Bencana iklim telah menjadi bagian dari kehidupan sehari-hari di Nepal. Ironinya, Nepal hanya menyumbang 0,01 persen dari total emisi gas rumah kaca global.
Suku Tamang nyaris tidak bisa disebut bertanggung jawab atas krisis ini. Namun mereka termasuk yang paling menderita di garis depan.
Rasuwa, salah satu wilayah yang hancur akibat banjir, menjadi lokasi beberapa proyek pembangkit listrik tenaga air yang melibatkan perusahaan multinasional.
Bagi warga Nepal miskin, kawasan itu dulu dianggap sebagai tempat mencari peluang kerja.
"Di Nepal, ketika satu orang mendapat pekerjaan dan mapan, ada budaya membawa kerabat satu per satu," kata seorang pejabat lokal.
"Itulah sebabnya banyak kasus di mana beberapa anggota keluarga yang sama meninggal dalam banjir ini."
Air bah menyapu sebuah negara miskin dan menghantam yang paling miskin di dalamnya. Apakah pantas terus menutup mata dari ketimpangan iklim semacam ini?
Pertanyaan itu terus menghantui selama lima hari peliputan di Nepal.
Beberapa hari setelah perjalanan berakhir, tim bantuan bencana pertama dari Korea Selatan yang dikirim pemerintah ditarik tanpa menemukan warga Korea yang hilang.
Tim kedua melanjutkan pencarian, tetapi belum ada kabar.

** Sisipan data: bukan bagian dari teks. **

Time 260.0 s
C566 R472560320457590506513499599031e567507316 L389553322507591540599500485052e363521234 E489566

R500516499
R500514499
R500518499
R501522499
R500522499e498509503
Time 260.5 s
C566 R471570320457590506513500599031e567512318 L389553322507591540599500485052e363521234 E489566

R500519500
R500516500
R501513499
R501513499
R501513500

Bagaimana dengan adik-adik Tamang?
Apakah mereka sudah ditemukan?
Seiring waktu, laporan tentang korban selamat yang berhasil diselamatkan semakin jarang. Perhatian terhadap penderitaan Nepal juga perlahan mulai memudar.

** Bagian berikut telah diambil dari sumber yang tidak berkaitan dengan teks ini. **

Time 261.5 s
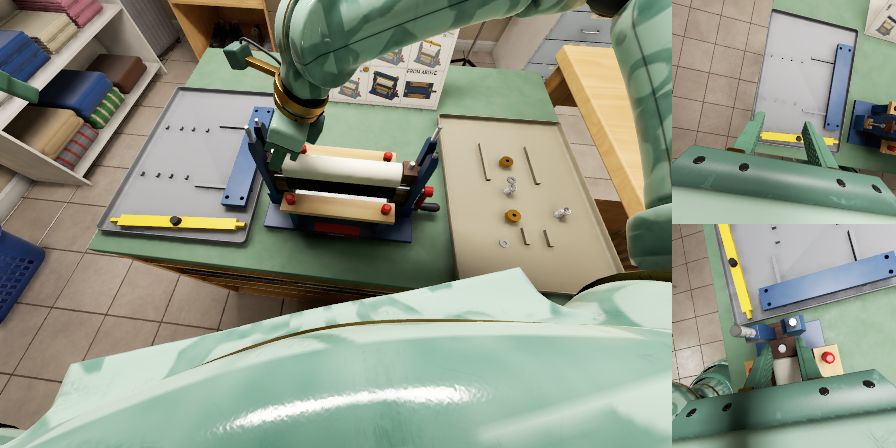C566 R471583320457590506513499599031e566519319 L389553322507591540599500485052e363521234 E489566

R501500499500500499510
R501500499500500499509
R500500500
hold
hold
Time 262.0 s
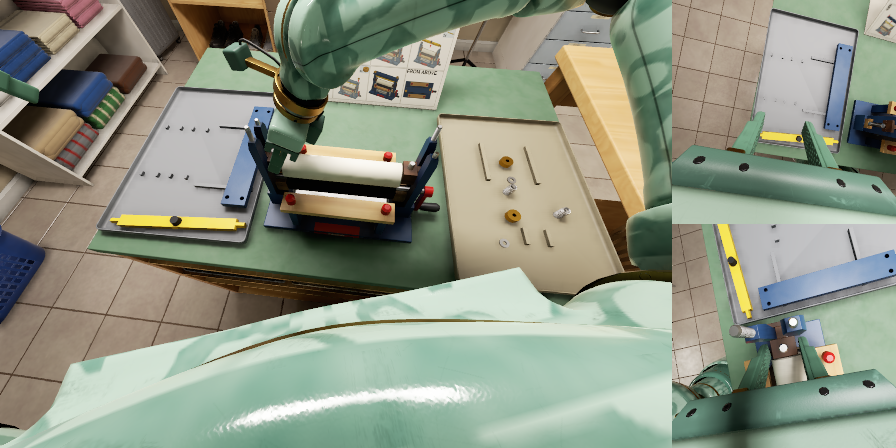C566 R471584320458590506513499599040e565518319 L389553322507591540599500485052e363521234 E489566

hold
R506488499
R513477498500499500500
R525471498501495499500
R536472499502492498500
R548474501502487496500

Jika kemakmuran membuat krisis iklim diabaikan lagi, tragedi akan terus mengalir ke bawah, menghantam mereka yang paling lemah berulang kali.

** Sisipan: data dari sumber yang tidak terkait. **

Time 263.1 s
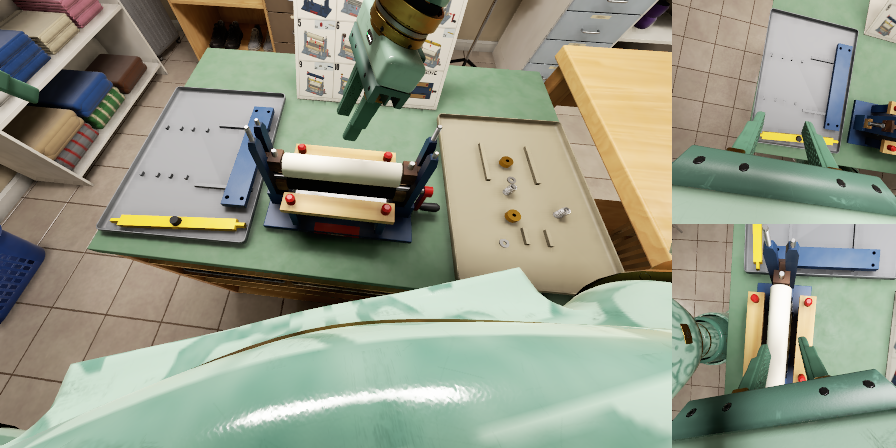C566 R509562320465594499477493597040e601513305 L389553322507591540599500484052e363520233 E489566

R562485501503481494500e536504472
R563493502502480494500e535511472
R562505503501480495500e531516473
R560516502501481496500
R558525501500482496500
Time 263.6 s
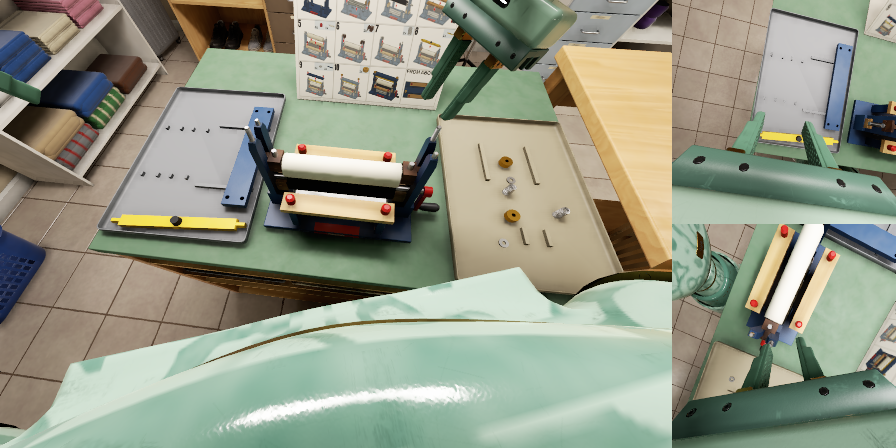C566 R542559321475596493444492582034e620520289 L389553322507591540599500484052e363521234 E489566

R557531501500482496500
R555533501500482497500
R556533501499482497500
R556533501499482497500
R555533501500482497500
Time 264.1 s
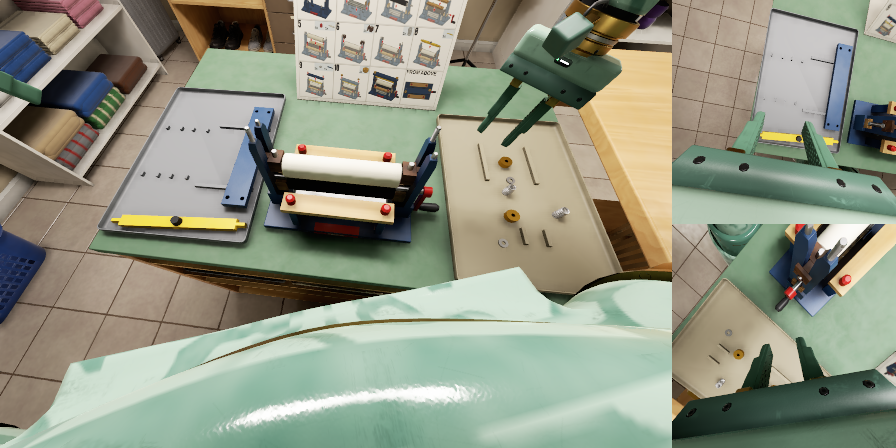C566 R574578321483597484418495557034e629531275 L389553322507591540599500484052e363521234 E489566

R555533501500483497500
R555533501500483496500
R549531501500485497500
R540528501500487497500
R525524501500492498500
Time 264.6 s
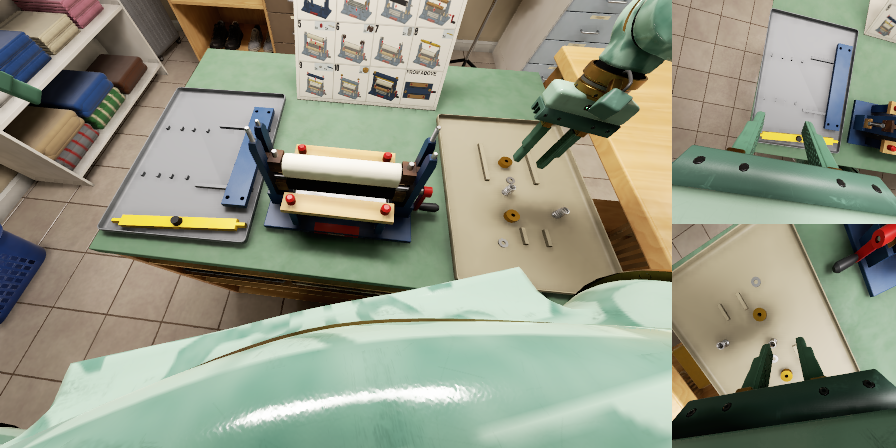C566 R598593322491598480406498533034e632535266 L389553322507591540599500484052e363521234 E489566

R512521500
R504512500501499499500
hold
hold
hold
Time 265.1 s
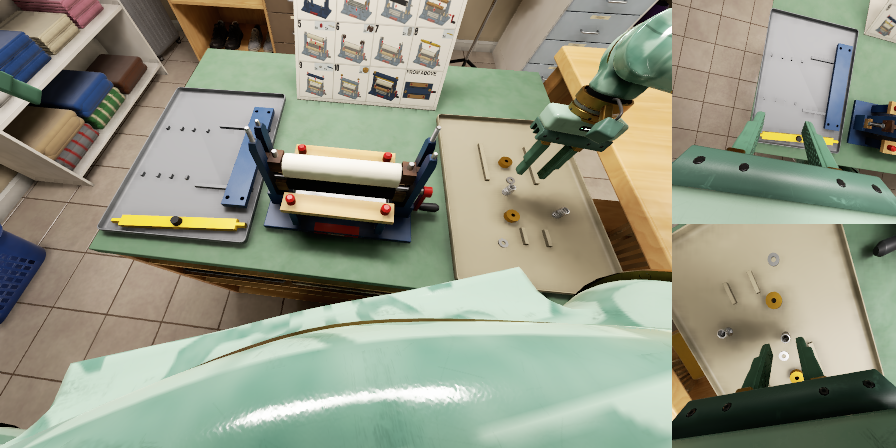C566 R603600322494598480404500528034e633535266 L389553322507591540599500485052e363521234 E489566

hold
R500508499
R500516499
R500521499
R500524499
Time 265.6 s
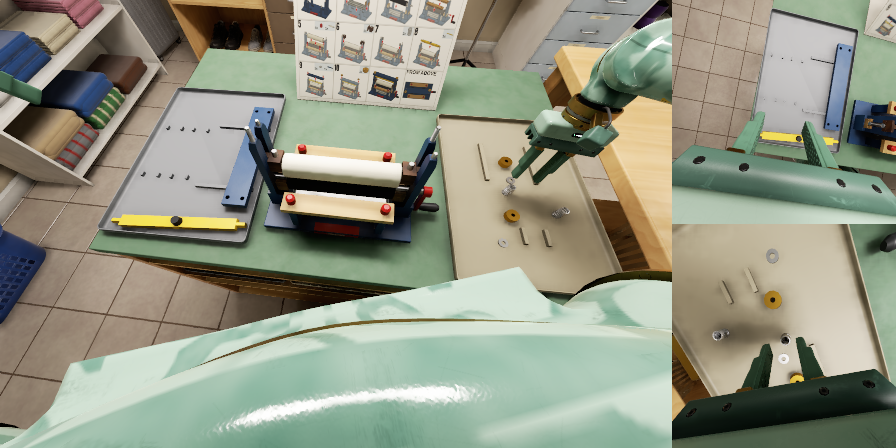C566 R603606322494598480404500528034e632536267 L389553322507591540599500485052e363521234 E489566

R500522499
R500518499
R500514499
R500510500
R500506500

Tragedi yang disaksikan di Nepal jelas bukan sekadar bencana alam, melainkan bencana yang dibentuk oleh tindakan manusia.
Namun ada kesadaran yang tidak nyaman tentang betapa cepatnya bahkan mereka yang menyaksikannya langsung mulai berpaling.
Setidaknya dalam krisis iklim, mungkin melupakan itu sendiri adalah sebuah dosa.